New questions arises: When and where do the silver eels in the sea reproduce and where do they die?
 
The Danish marine biologist Johannes Schmidt was also fascinated by the eel problem. In the early 20th century, instead of enjoying a comfortable upper bourgeois life, Schmidt embarked on a sea voyage in the vast Atlantic Ocean to trace the travel routes of eels, trying to find the birthplace of eels by locating the youngest eels. The voyage of discovery lasted for almost 20 years, during which the First World War broke. Schmidt finally caught eel larvae small enough to determine the extent of the eel's breeding grounds: a special area in the western Atlantic Ocean, located in the northeast and north of the Caribbean Sea. This area is known as the Sargasso Sea, a sea within a sea. Schmidt submitted his report on the breeding grounds of the eels in 1923 and died of influenza in 1933.
 
"During the autumn months," Schmidt wrote as a kind of summary, "the silver eels leave the lakes and rivers and move out into the sea. Once beyond freshwater limits, the eels are, in most parts of Europe, outside our range of observation. No longer subject to pursuit by man, hosts of eels from the most distant corners of our continent can now shape their course south-west across the ocean, as their ancestors for unnumbered generations have done before them. How long the journey lasts we cannot say, but we know now the destination sought: a certain area situated in the western Atlantic, N.E. and N. of the West Indies.
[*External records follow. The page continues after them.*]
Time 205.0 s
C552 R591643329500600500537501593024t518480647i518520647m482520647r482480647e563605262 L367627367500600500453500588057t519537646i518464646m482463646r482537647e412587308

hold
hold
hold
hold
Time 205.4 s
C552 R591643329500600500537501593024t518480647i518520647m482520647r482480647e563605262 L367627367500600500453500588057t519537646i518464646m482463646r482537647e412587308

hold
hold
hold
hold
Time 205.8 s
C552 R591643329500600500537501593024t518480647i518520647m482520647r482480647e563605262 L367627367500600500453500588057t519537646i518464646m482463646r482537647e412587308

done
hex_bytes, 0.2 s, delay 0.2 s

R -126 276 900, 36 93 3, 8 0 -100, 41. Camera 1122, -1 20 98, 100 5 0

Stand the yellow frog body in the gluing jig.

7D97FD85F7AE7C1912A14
Here lie the breeding grounds of the eel."
 
This is why we now know—at least with some degree of certainty—where the eel reproduces. All our knowledge on this matter rests on Johannes Schmidt's work. What we don't know is why. Why there? What’s the point of the long, hopeless journey and all the trials and metamorphoses? What is there for the eel in the Sargasso Sea?
 
To date, (1) No human has ever seen two eels mate. (2) No one has ever seen a mature eel in the Sargasso Sea.
 
For Rachel Carson, she couldn't have found a better representative for the compelling complexity of the sea. She explained "to see an eel is something like meeting a person who has traveled to the most remote and wonderful places of the earth; in a flash I see a vivid picture of the strange places that eel has been—places which I, being merely human, can never visit."
 
About the silver eel's long journey to the Sargasso Sea, Rachel Carson wrote: "As long as the tide ebbed, eels were leaving the marshes and running out to sea. Thousands passed the lighthouse that night, on the first lap of a far sea journey. . . . And as they passed through the surf and out to sea, so they also passed from human  sight and almost from human knowledge."
 
Today eels are dying out and are in very high danger of extinction. And this is mainly the fault of humans. Fishing, viruses, human activities such as dam building and navigation, and climate change.
 
Why we are fascinated by eels
 
The eel tells us something about the curiosity of humankind, about our unquenchable need to seek the truth and understand where everything comes from and what it means. But also about our need for mystery. "Now there is much the eel can tell us about curiosity—rather more indeed than curiosity can inform us of the eel."
 
The eel's secretive side is also the secretive side of humans. And seeking your place in the world on your own: Surely that is, at the end of the day, the most universal of all human experiences?
 
The origin of the eel and its long journey are, despite their strangeness, things we might relate to, even recognize: its protracted drifting on the ocean currents in an effort to leave home, and its even longer and more difficult way back—the things we are prepared to go through to return home.